Finally, I have to thank me for being me. I could take the easy way out and rip off an established host, but that doesn't last. And besides, I'm in the business to amuse myself anyway. So as I'm fond of saying "Bring on the acronyms and obscurata!"
I have to wrap it up, but once again, it's an honor just to be nominated.
LONGEST LEAP IN THE SHORTEST SPACE 2005: David Boze from producer of the Mike Siegel Show to his own show in the same spot. He and Dan Sytman (who forsook his day job as Medved producer) were promoted to do the morning drive (KTTH 5-9a) and overflow the narrow shoes of industry midget, Mike Siegel, who they elbowed out of the way and then trod on the corpse. KTTH tags them the "Dream Team," but we prefer "Dumb & Meaner." Siegel had no listeners and the boyz are successfully bagging the same audience. Tune in for politically incorrect shock value jokes and caffeinated, non-stop, tag-team, right-wing blather sullied rarely by callers-in.

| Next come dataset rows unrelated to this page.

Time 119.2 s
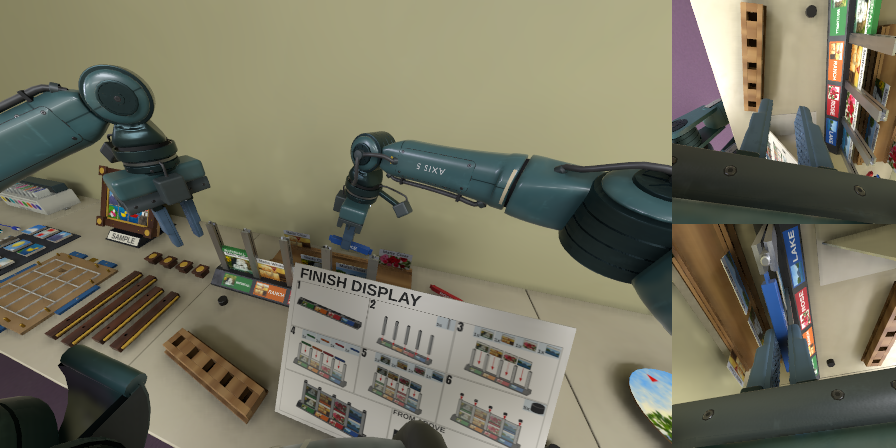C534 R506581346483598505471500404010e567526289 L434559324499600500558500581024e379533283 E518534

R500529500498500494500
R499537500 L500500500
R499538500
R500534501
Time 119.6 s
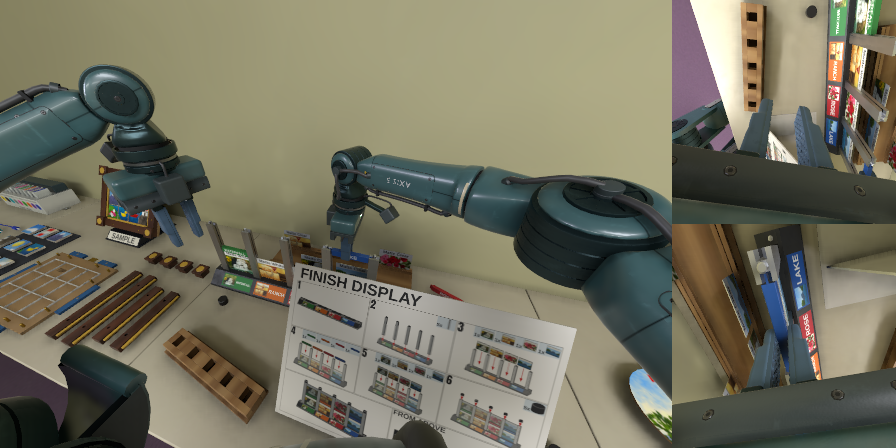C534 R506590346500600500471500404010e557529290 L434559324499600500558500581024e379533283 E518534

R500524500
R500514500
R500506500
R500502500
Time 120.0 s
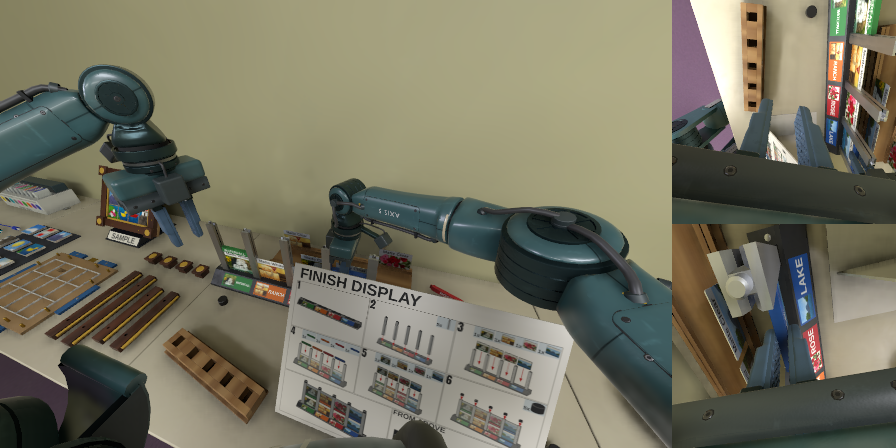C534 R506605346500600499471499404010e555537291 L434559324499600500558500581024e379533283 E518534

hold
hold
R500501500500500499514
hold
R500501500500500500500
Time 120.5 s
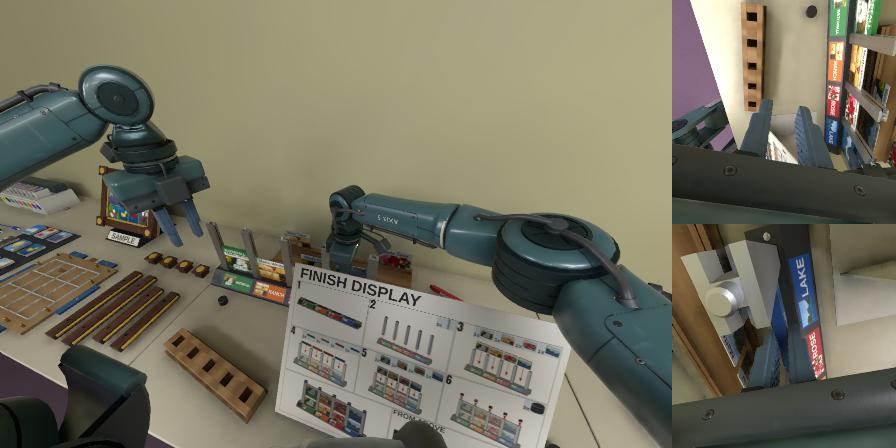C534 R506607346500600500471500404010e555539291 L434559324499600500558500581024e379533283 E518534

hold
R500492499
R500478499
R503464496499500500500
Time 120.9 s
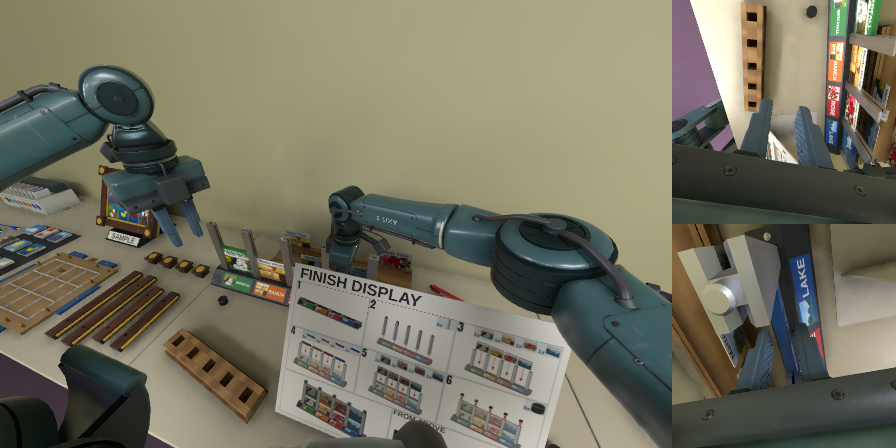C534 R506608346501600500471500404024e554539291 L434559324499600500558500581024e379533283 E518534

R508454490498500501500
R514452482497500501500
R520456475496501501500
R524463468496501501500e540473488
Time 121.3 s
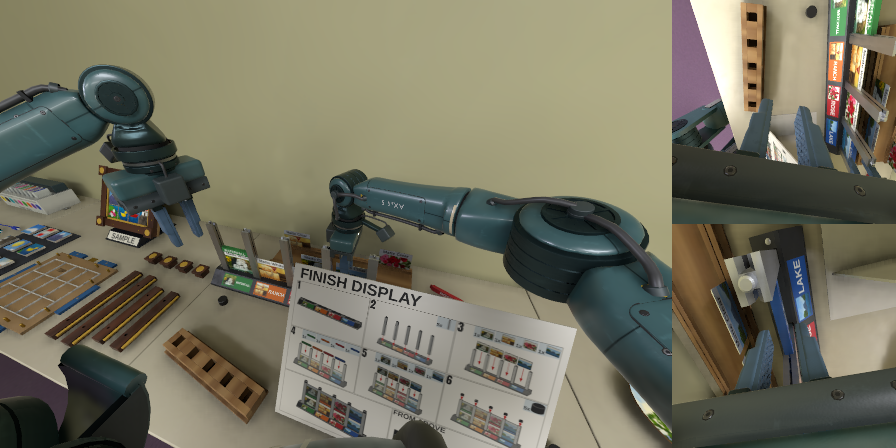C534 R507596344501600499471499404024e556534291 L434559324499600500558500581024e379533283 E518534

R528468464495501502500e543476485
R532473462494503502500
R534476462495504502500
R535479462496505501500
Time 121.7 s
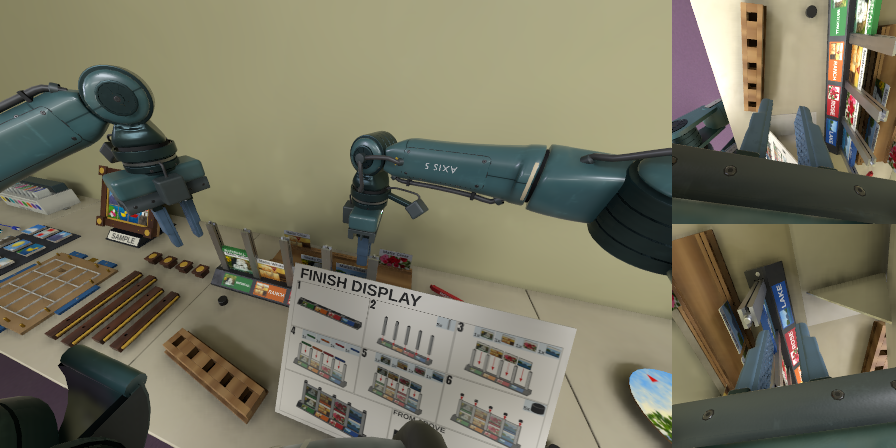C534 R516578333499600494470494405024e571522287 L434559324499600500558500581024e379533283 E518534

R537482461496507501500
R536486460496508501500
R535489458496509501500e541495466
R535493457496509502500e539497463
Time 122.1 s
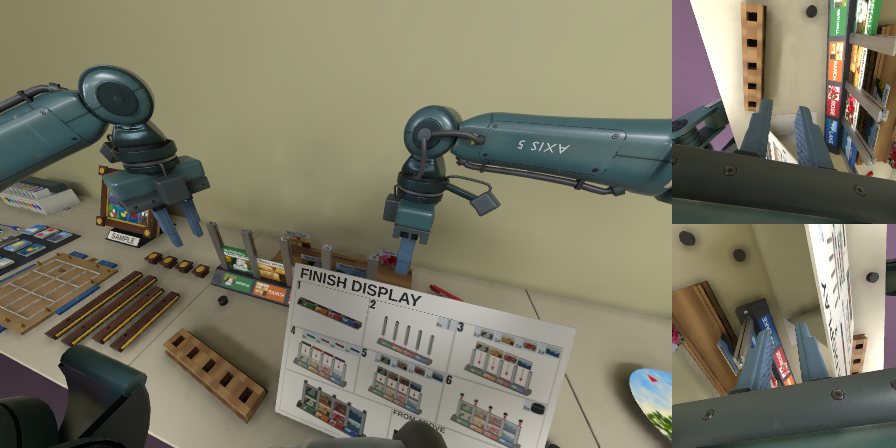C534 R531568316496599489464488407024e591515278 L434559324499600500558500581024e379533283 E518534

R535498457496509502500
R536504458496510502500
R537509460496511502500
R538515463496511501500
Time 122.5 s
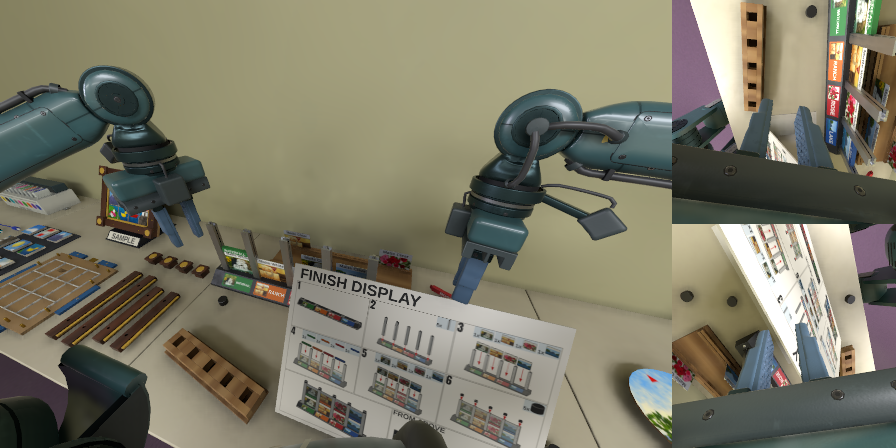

LONGEST LEAP IN THE LONGEST SPACE, 2006: Al Franken, (KPTK m-f, 3-6p) the comedian turned Air America talk host to the U.S. Senate race in Minnesota against the damaged Norm Coleman, whose close ties to the wounded Bush administration is hurting him. There has been a talk host in Congress before, but to our knowledge, never a comedian- a situation that's needed amending ever since Strom Thurmond left. Although he does an excellent impression of Thurmond, that's where the resemblance ends. Franken is funny on purpose, intelligent, liberal, keeps his hands off women in elevators, and will be relatively young for a U.S. Senator.
BEST SYNDICATED TALKER is between Thom Hartmann, (KPTK m-f, 9a-12p) and Big Eddie Shultz (KPTK m-f, 12-3p). Hartmann is a smart, passionate, lettered, even-tempered liberal who was brought out to Portland, Ore. by KPOJ and does a local show down there as well as his national. The big red-headed Ed is a great white liberal hope for liberal re-establishment in the red states and those with reddish mindsets. An ex-pro footballer, manly man, and a hunter, he talks the talk of the better-red-than-deaders, but he's smart, progressive, well-informed, and has the populist passion so attractive to heartlanders.
THE MOST RIDICULED LOCAL TALKER: and the winner is...KIRO's self-congratulatory, smugger-than-thou, annoying beyond the call of duty Frank Shiers, (Sat 7-9p, Sun 4-7p) which should be no surprise to anyone who reads our comment strings. A nimble-brained, self-congratualtory voice-over guy from KBSG and part-time music jock, KIRO colleagues complain that Shiers came out of nowhere and gobbled up all the fill-in work which did little to endear him to said colleagues.
THE LUCKIEST FILL-IN HOST LOCAL TALK RADIO: John Procaccino, who ISN'T FRANK SHIERS! but is permanent fill-in for the 9-ta-noon, can be stiff or soporific; dispassionate and harmless, warm and sincere- sometimes to distraction. But when he took over the fill-in following a stint by Shiers, the sign of relief was audible through the urban ether and there was hardly a murmur from the tough morning audience. Why? because John Procaccino ISN'T FRANK SHIERS!
SECOND MOST RIDICULED HOST: is Dori Monson, (KIRO m-f, 12-3p) of course.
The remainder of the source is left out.